Rui Moreira salvaguardou ainda que considera “legítimo que a UP tente aproveitar esta oportunidade para fazer uma mais-valia muito superior até aquilo que estava a pensar. A universidade quer com isso fazer um conjunto de investimentos que o senhor reitor já anunciou”,disse no final aos jornalistas [ver caixa].

PS visita colégio na quinta-feira

Voltando à reunião, o Partido Socialista agradeceu os esclarecimentos, pela voz de Manuel Pizarro, e informou que vai proceder a uma visita ao edifício na quinta-feira de manhã e que o PS não tem uma opinião fechada neste momento sobre o assunto.

A avaliação do exercício do direito de preferência deve ser feita, na opinião dos socialistas, de acordo com o “interesse público municipal” do imóvel.

O concurso público para a alienação do antigo Colégio Almeida Garrett foi aberto em junho pela Universidade do Porto.

A Real Douro, Promoção e Gestão Imobiliária foi a vencedora do concurso ao comprar o complexo por 6,1 milhões de euros, segundo adiantou a Lusa.

A universidade pretende reinvestir o valor ganho com a venda “integralmente” em reabilitação.

Só para os próximos dois anos, a instituição tem previstas intervenções “orçadas em 20 milhões de euros, que permitirão renovar os edifícios da FEP, FBAUP, criar novas instalações para a FCNAUP, reabilitar nove residências universitárias e recuperar o Estádio Universitário”, esclarece a instituição.

A área total do terreno do antigo Colégio de Almeida Garrett é de 8.520 metros quadrados. A área de implantação de edifícios é de 2.880 metros quadrados.

“Tanto quanto nos parece, só existem nesta área da cidade dois espaços com o mesmo valor paisagístico e ambiental: além do Colégio Almeida Garrett, o quarteirão da Companhia Aurifícia. O que quer dizer que estamos em risco, se não for exercido o direito de preferência em nenhum dos casos, se não formos capazes de adquirir nenhum destes imóveis, de perder a possibilidade de alargar o espaço público da cidade”, disse durante a reunião.

Mais à frente na reunião, já a propósito do debate do orçamento da autarquia para o próximo ano, que foi aprovado com votos contra da CDU e abstenções dos vereadores do PS e de Álvaro Almeida, da coligação Porto Autêntico (PSD/PPM), o edifício voltou à baila na discussão, com Rui Moreira a querer puxar a discussão sobre a posição que a autarquia deve adotar em matéria de direito de preferência.

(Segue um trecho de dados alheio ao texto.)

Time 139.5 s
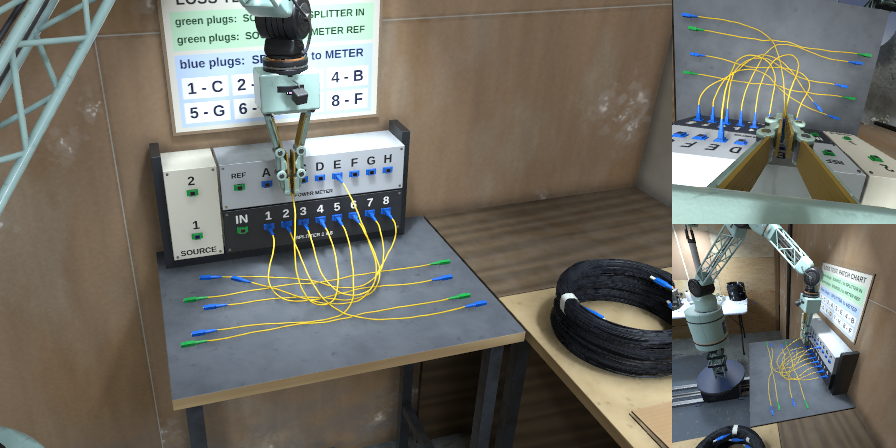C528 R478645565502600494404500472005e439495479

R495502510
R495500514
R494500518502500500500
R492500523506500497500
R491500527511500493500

O vereador social-democrata, Álvaro Almeida, advoga cautela no exercício desse direito. Comprando, diz o professor da Faculdade de Economia do Porto, a câmara vai “pressionar o mercado imobiliário” podendo contribuir para o aumento de preços e da procura, expressando ainda dúvidas sobre se a câmara deve ter aspirações de proprietária: “só com objetivos específicos”, disse.

O antigo Colégio está visivelmente degradado.

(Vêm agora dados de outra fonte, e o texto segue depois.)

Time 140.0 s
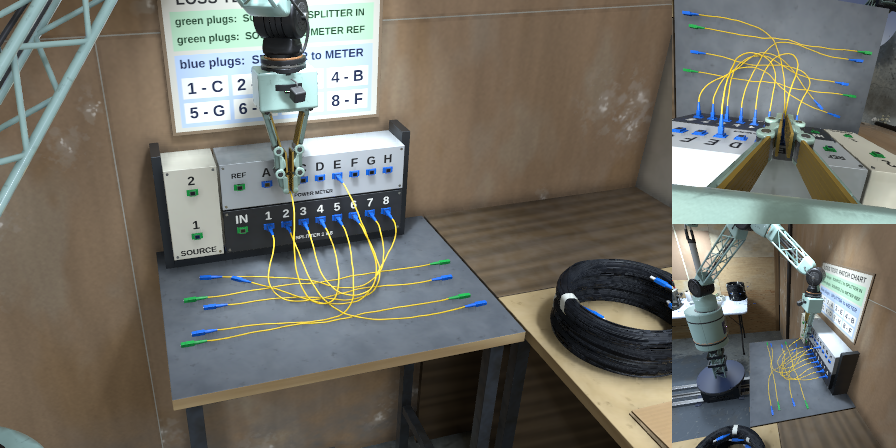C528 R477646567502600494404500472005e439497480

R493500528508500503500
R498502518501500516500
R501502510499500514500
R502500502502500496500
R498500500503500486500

O antigo Colégio está visivelmente degradado. Foto: Rita Neves Costa

Rui Moreira é da opinião de que o município deve sempre “avaliar a possibilidade de fazer um bom negócio”, o que pode passar pela aquisição de património para o qual tenha uso desde que a compra esteja balizada pelo valor do mercado ou esteja mesmo abaixo desse, cumprindo dessa forma, em simultâneo, uma função de quase regulador ao “formalizar o mercado”.

“Com preços claramente inferiores ao mercado aceito”, retorquiu Álvaro Almeida, “mas ao preço do mercado está a aumentar a procura àquele preço e portanto a contribuir para o aumento do preço e da procura naquela zona”.

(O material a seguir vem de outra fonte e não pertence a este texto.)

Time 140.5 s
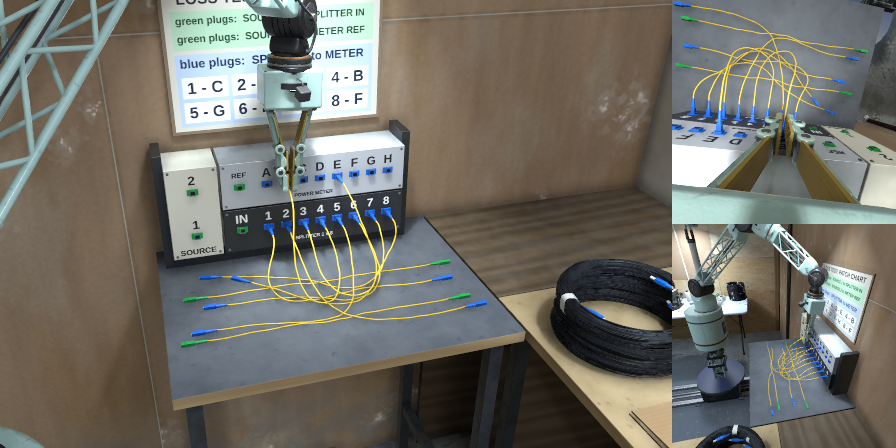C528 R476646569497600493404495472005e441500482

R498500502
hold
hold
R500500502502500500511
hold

Manuel Pizarro entende “os riscos económicos” de uma intervenção da autarquia, mas considera ser essa a melhor solução para uma cidade “mais equilibrada”.

À frente, Ricardo Valente, vereador com a pasta da Economia e também ele professor na FEP, veio considerar “um mito” a avaliação feita por Álvaro Almeida, uma vez que os números dão conta de uma intervenção “ínfima” da autarquia – seis imóveis em 513 transacionados no centro histórico em 2016, segundo os dados que citou. Preferência sim, mas “sem ceder à especulação”, o que aconteceria, defendeu, se a câmara igualasse valores que estão acima da avaliação de mercado, como acontece no antigo Colégio Almeida Garrett; a segunda condição a cumprir será  haver “utilidade estratégica” para o município.